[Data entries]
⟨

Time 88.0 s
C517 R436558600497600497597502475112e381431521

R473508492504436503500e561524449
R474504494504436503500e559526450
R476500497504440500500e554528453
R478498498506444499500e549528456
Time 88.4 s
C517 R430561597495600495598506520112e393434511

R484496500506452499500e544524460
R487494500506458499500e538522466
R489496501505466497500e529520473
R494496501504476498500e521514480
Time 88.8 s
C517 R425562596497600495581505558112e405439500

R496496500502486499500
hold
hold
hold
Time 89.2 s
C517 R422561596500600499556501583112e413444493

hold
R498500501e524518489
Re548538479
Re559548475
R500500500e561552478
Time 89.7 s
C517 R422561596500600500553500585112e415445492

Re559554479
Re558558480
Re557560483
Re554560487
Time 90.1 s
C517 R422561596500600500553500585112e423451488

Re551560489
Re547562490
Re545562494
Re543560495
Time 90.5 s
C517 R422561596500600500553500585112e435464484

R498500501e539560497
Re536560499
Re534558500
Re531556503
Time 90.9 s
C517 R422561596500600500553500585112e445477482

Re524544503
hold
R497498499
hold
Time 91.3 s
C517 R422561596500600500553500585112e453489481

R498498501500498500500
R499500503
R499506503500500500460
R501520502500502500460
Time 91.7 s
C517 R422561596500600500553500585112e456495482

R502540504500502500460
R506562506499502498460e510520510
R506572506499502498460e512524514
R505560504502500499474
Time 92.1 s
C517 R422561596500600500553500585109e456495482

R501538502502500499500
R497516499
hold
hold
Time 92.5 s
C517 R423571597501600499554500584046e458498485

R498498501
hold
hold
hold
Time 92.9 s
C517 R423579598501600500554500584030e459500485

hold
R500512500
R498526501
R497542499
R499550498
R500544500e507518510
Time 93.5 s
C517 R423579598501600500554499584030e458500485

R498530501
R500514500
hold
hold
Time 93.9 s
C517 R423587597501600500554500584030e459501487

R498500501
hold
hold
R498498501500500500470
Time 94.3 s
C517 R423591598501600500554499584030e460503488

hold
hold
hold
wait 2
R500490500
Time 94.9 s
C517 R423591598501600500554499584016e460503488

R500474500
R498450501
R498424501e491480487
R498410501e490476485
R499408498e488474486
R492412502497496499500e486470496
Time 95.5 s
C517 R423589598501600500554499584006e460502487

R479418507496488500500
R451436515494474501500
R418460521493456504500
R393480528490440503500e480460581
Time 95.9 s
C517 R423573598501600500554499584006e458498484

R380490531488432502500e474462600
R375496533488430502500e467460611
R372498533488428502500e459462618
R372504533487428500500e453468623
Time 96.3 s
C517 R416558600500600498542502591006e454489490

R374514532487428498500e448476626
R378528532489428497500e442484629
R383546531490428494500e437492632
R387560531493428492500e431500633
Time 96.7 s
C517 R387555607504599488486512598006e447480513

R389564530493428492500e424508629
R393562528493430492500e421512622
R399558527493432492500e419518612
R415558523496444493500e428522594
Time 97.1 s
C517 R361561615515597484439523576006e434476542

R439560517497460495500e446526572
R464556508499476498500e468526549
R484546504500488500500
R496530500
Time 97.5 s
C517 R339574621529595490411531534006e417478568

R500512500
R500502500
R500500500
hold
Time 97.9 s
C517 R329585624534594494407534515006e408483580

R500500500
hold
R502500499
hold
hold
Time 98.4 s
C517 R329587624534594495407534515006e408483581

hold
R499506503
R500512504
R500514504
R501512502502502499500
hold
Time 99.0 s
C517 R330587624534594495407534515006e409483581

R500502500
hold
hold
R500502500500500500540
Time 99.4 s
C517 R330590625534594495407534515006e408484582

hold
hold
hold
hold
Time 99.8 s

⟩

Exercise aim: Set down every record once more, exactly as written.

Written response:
Time 88.0 s
C517 R436558600497600497597502475112e381431521

R473508492504436503500e561524449
R474504494504436503500e559526450
R476500497504440500500e554528453
R478498498506444499500e549528456
Time 88.4 s
C517 R430561597495600495598506520112e393434511

R484496500506452499500e544524460
R487494500506458499500e538522466
R489496501505466497500e529520473
R494496501504476498500e521514480
Time 88.8 s
C517 R425562596497600495581505558112e405439500

R496496500502486499500
hold
hold
hold
Time 89.2 s
C517 R422561596500600499556501583112e413444493

hold
R498500501e524518489
Re548538479
Re559548475
R500500500e561552478
Time 89.7 s
C517 R422561596500600500553500585112e415445492

Re559554479
Re558558480
Re557560483
Re554560487
Time 90.1 s
C517 R422561596500600500553500585112e423451488

Re551560489
Re547562490
Re545562494
Re543560495
Time 90.5 s
C517 R422561596500600500553500585112e435464484

R498500501e539560497
Re536560499
Re534558500
Re531556503
Time 90.9 s
C517 R422561596500600500553500585112e445477482

Re524544503
hold
R497498499
hold
Time 91.3 s
C517 R422561596500600500553500585112e453489481

R498498501500498500500
R499500503
R499506503500500500460
R501520502500502500460
Time 91.7 s
C517 R422561596500600500553500585112e456495482

R502540504500502500460
R506562506499502498460e510520510
R506572506499502498460e512524514
R505560504502500499474
Time 92.1 s
C517 R422561596500600500553500585109e456495482

R501538502502500499500
R497516499
hold
hold
Time 92.5 s
C517 R423571597501600499554500584046e458498485

R498498501
hold
hold
hold
Time 92.9 s
C517 R423579598501600500554500584030e459500485

hold
R500512500
R498526501
R497542499
R499550498
R500544500e507518510
Time 93.5 s
C517 R423579598501600500554499584030e458500485

R498530501
R500514500
hold
hold
Time 93.9 s
C517 R423587597501600500554500584030e459501487

R498500501
hold
hold
R498498501500500500470
Time 94.3 s
C517 R423591598501600500554499584030e460503488

hold
hold
hold
wait 2
R500490500
Time 94.9 s
C517 R423591598501600500554499584016e460503488

R500474500
R498450501
R498424501e491480487
R498410501e490476485
R499408498e488474486
R492412502497496499500e486470496
Time 95.5 s
C517 R423589598501600500554499584006e460502487

R479418507496488500500
R451436515494474501500
R418460521493456504500
R393480528490440503500e480460581
Time 95.9 s
C517 R423573598501600500554499584006e458498484

R380490531488432502500e474462600
R375496533488430502500e467460611
R372498533488428502500e459462618
R372504533487428500500e453468623
Time 96.3 s
C517 R416558600500600498542502591006e454489490

R374514532487428498500e448476626
R378528532489428497500e442484629
R383546531490428494500e437492632
R387560531493428492500e431500633
Time 96.7 s
C517 R387555607504599488486512598006e447480513

R389564530493428492500e424508629
R393562528493430492500e421512622
R399558527493432492500e419518612
R415558523496444493500e428522594
Time 97.1 s
C517 R361561615515597484439523576006e434476542

R439560517497460495500e446526572
R464556508499476498500e468526549
R484546504500488500500
R496530500
Time 97.5 s
C517 R339574621529595490411531534006e417478568

R500512500
R500502500
R500500500
hold
Time 97.9 s
C517 R329585624534594494407534515006e408483580

R500500500
hold
R502500499
hold
hold
Time 98.4 s
C517 R329587624534594495407534515006e408483581

hold
R499506503
R500512504
R500514504
R501512502502502499500
hold
Time 99.0 s
C517 R330587624534594495407534515006e409483581

R500502500
hold
hold
R500502500500500500540
Time 99.4 s
C517 R330590625534594495407534515006e408484582

hold
hold
hold
hold
Time 99.8 s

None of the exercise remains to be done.